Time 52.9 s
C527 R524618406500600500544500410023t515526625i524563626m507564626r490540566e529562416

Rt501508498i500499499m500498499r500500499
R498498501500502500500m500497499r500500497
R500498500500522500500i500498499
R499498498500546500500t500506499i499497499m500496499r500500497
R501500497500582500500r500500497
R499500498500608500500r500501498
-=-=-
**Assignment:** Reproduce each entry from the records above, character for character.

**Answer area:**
Time 52.9 s
C527 R524618406500600500544500410023t515526625i524563626m507564626r490540566e529562416

Rt501508498i500499499m500498499r500500499
R498498501500502500500m500497499r500500497
R500498500500522500500i500498499
R499498498500546500500t500506499i499497499m500496499r500500497
R501500497500582500500r500500497
R499500498500608500500r500501498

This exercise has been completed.